S.Afr.j.chem. (Online) vol.66  Durban Ago. 2013

 

RESEARCH ARTICLE

 

Synthesis, Characterization and Antibacterial Activity of New 1,2- and 1,4-Bis(N' -Substituted Thioureido)benzene Derivatives

 

 

Aamer SaeedI; Naeem AbbasI; Zaman AshrafII; Michael BolteIII

IDepartment of Chemistry, Quaid-I-Azam University, Islamabad 45320, Pakistan
IIDepartment of Chemistry, Allama Iqbal Open University, Islamabad, Pakistan
IIIInstitutfür Anorganische Chemie, J.W.-Goethe-Universitat, Max-von-Laue-Str. 7, D-60438 Frankfurt/Main, Germany

Correspondence

 

 


ABSTRACT

Synthesis of two series of 1,2- and 1,4-bis(thioureido)benzene derivatives was accomplished by the treatment of corresponding alkanoyl/aroyl chlorides with potassium thiocyanate in dry acetone to afford the respective isothiocyanates as intermediates.
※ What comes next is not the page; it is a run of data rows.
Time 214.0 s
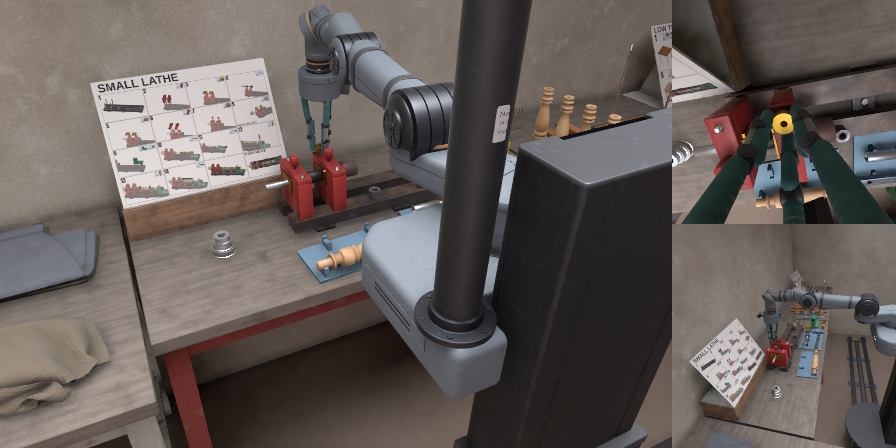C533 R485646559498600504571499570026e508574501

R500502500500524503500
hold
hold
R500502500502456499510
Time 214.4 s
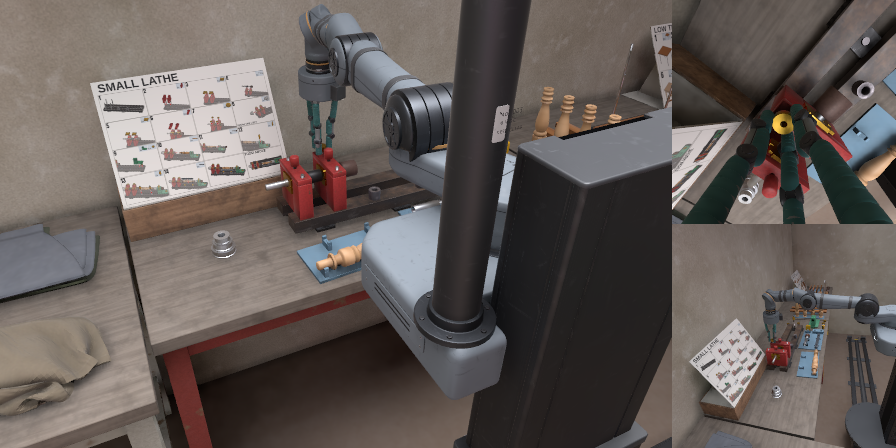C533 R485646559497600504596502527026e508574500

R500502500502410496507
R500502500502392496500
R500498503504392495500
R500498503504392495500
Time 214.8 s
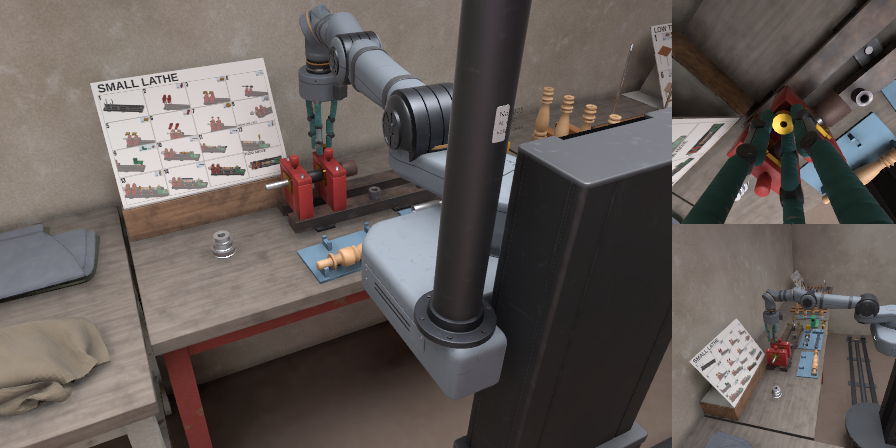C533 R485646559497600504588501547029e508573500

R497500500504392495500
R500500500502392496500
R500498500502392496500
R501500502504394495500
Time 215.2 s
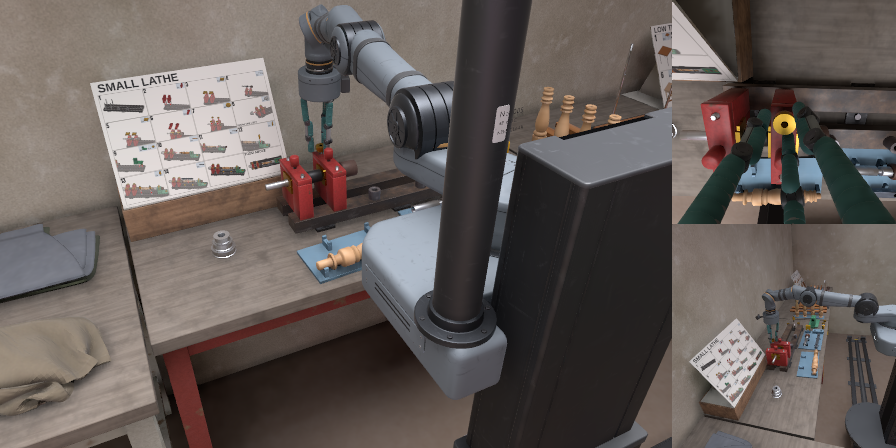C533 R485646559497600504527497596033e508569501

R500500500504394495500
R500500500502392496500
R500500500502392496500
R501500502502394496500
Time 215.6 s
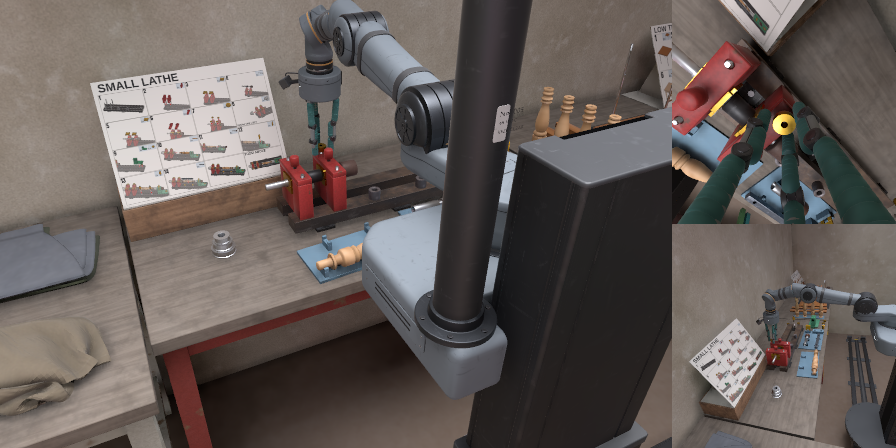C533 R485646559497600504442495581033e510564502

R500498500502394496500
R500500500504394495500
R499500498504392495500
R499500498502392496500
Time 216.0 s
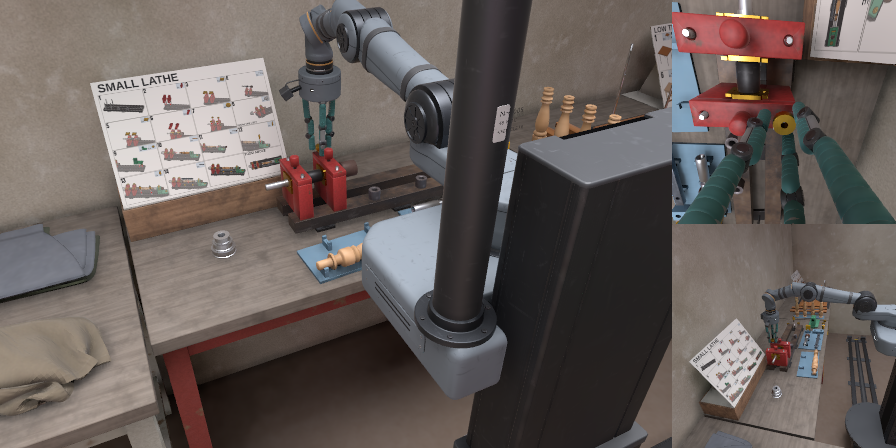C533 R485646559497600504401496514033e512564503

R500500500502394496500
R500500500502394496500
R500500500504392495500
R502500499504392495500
The latter were treated in situ with 1,2- and 1,4-diaminobenzene, respectively, to afford the title compounds in high yields. A total of sixteen new compounds are reported herein. The structures of the products were confirmed by spectroscopic techniques (IR, 1H and 13C NMR, mass spectrometry), elemental analysis and in case of 1d, by X-ray diffraction technique. All the synthesized compounds were also subjected to antibacterial bioevaluation against ten different Gram-positive and Gram-negative bacterial strains using levofloxacin as the standard drug and were shown to possess promising activities.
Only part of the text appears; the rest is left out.